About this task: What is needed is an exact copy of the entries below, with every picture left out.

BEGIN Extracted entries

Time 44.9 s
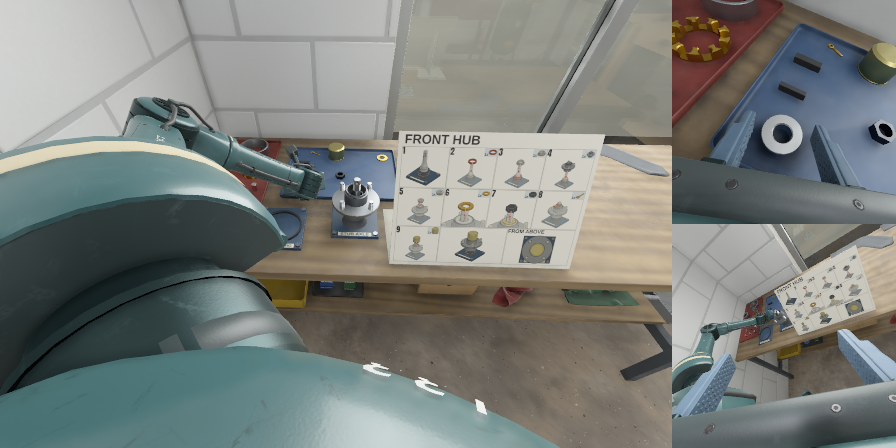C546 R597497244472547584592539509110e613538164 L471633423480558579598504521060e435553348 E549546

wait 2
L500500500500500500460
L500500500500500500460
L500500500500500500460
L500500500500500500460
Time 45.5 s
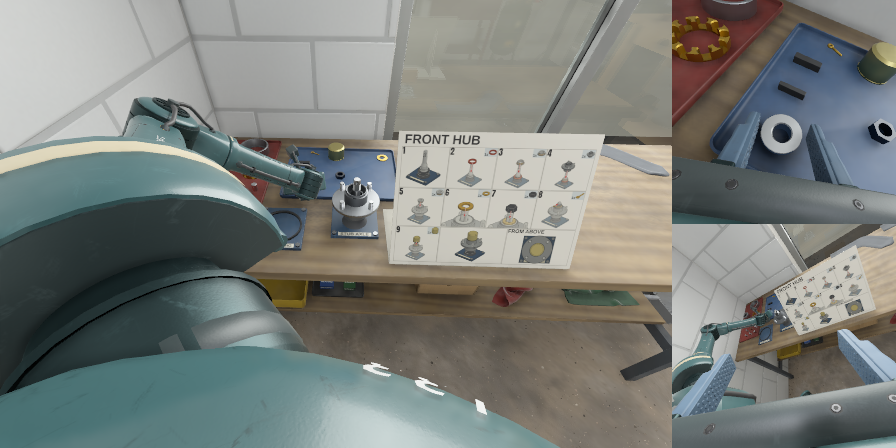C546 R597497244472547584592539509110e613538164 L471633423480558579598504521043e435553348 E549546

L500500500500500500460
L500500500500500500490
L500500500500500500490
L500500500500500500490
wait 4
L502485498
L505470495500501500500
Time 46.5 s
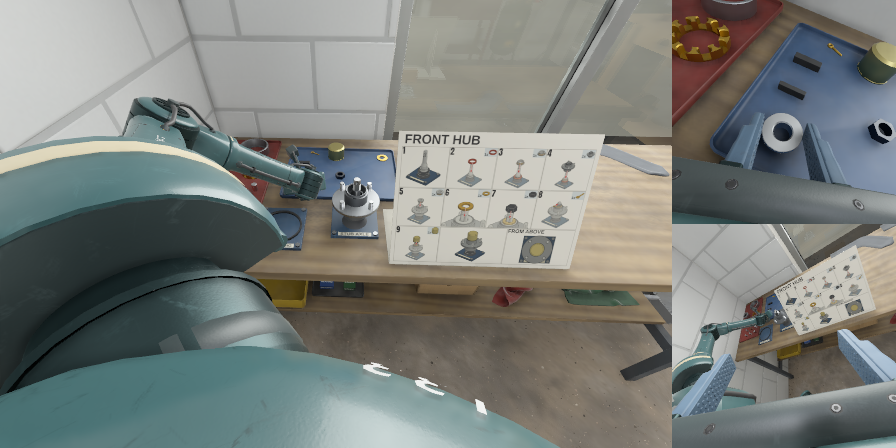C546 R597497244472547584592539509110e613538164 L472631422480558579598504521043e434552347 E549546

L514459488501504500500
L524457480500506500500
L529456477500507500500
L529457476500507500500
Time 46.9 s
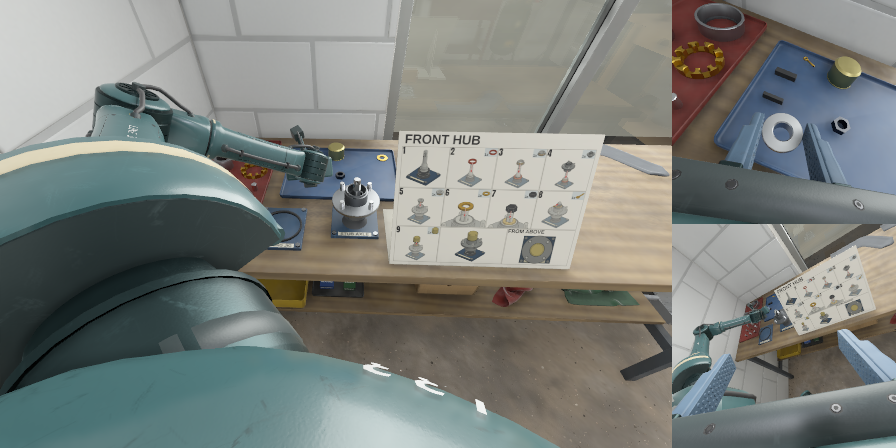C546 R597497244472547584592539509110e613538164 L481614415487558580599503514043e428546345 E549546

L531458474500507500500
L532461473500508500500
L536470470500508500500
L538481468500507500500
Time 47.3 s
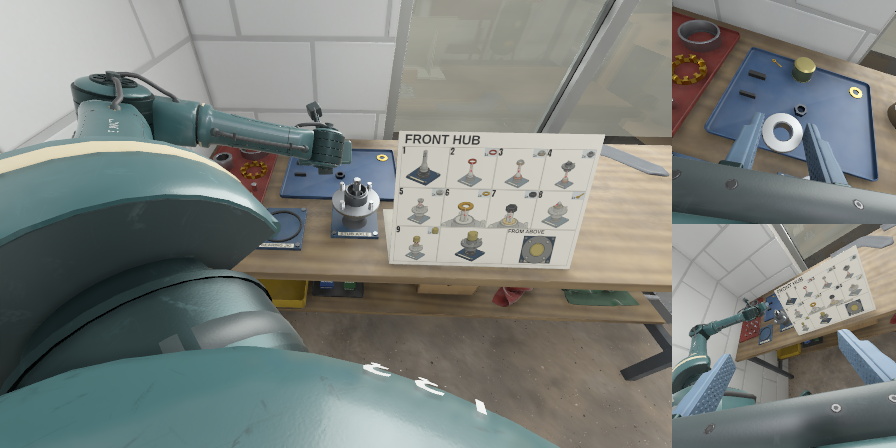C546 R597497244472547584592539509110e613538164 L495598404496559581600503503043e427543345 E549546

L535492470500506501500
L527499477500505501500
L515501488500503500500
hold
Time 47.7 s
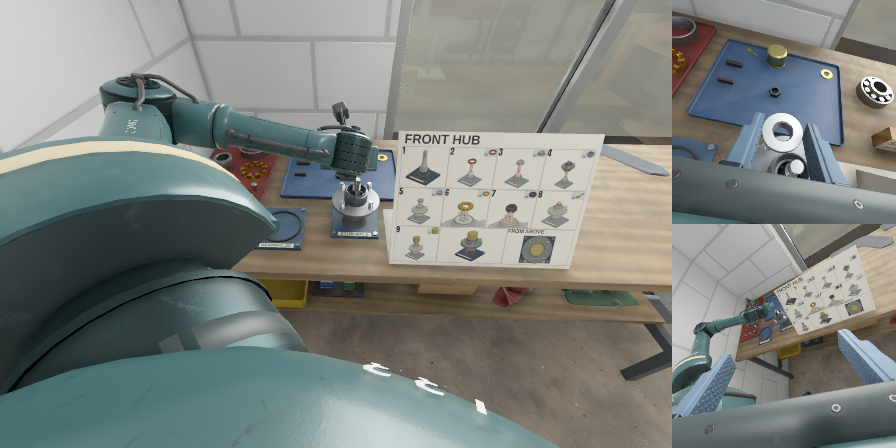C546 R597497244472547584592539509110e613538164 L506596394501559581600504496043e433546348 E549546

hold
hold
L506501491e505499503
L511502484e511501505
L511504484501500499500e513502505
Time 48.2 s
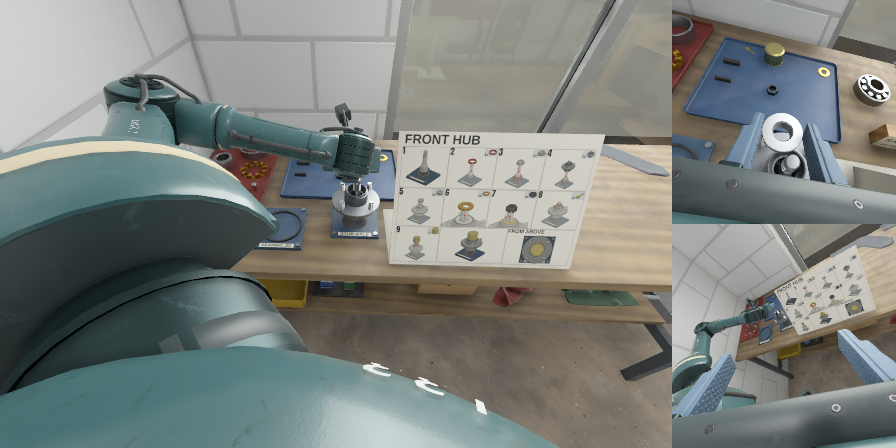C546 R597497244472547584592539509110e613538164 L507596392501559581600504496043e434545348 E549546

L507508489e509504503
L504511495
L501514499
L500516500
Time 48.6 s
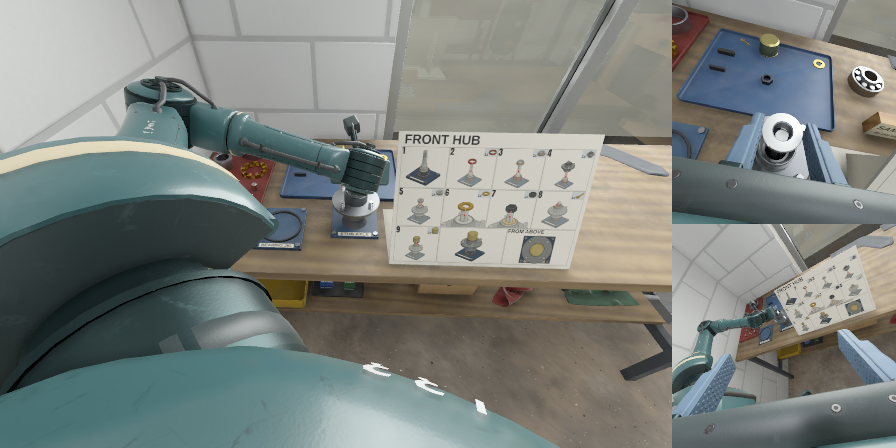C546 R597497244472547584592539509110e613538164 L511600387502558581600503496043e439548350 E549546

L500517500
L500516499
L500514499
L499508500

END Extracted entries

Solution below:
Time 44.9 s
C546 R597497244472547584592539509110e613538164 L471633423480558579598504521060e435553348 E549546

wait 2
L500500500500500500460
L500500500500500500460
L500500500500500500460
L500500500500500500460
Time 45.5 s
C546 R597497244472547584592539509110e613538164 L471633423480558579598504521043e435553348 E549546

L500500500500500500460
L500500500500500500490
L500500500500500500490
L500500500500500500490
wait 4
L502485498
L505470495500501500500
Time 46.5 s
C546 R597497244472547584592539509110e613538164 L472631422480558579598504521043e434552347 E549546

L514459488501504500500
L524457480500506500500
L529456477500507500500
L529457476500507500500
Time 46.9 s
C546 R597497244472547584592539509110e613538164 L481614415487558580599503514043e428546345 E549546

L531458474500507500500
L532461473500508500500
L536470470500508500500
L538481468500507500500
Time 47.3 s
C546 R597497244472547584592539509110e613538164 L495598404496559581600503503043e427543345 E549546

L535492470500506501500
L527499477500505501500
L515501488500503500500
hold
Time 47.7 s
C546 R597497244472547584592539509110e613538164 L506596394501559581600504496043e433546348 E549546

hold
hold
L506501491e505499503
L511502484e511501505
L511504484501500499500e513502505
Time 48.2 s
C546 R597497244472547584592539509110e613538164 L507596392501559581600504496043e434545348 E549546

L507508489e509504503
L504511495
L501514499
L500516500
Time 48.6 s
C546 R597497244472547584592539509110e613538164 L511600387502558581600503496043e439548350 E549546

L500517500
L500516499
L500514499
L499508500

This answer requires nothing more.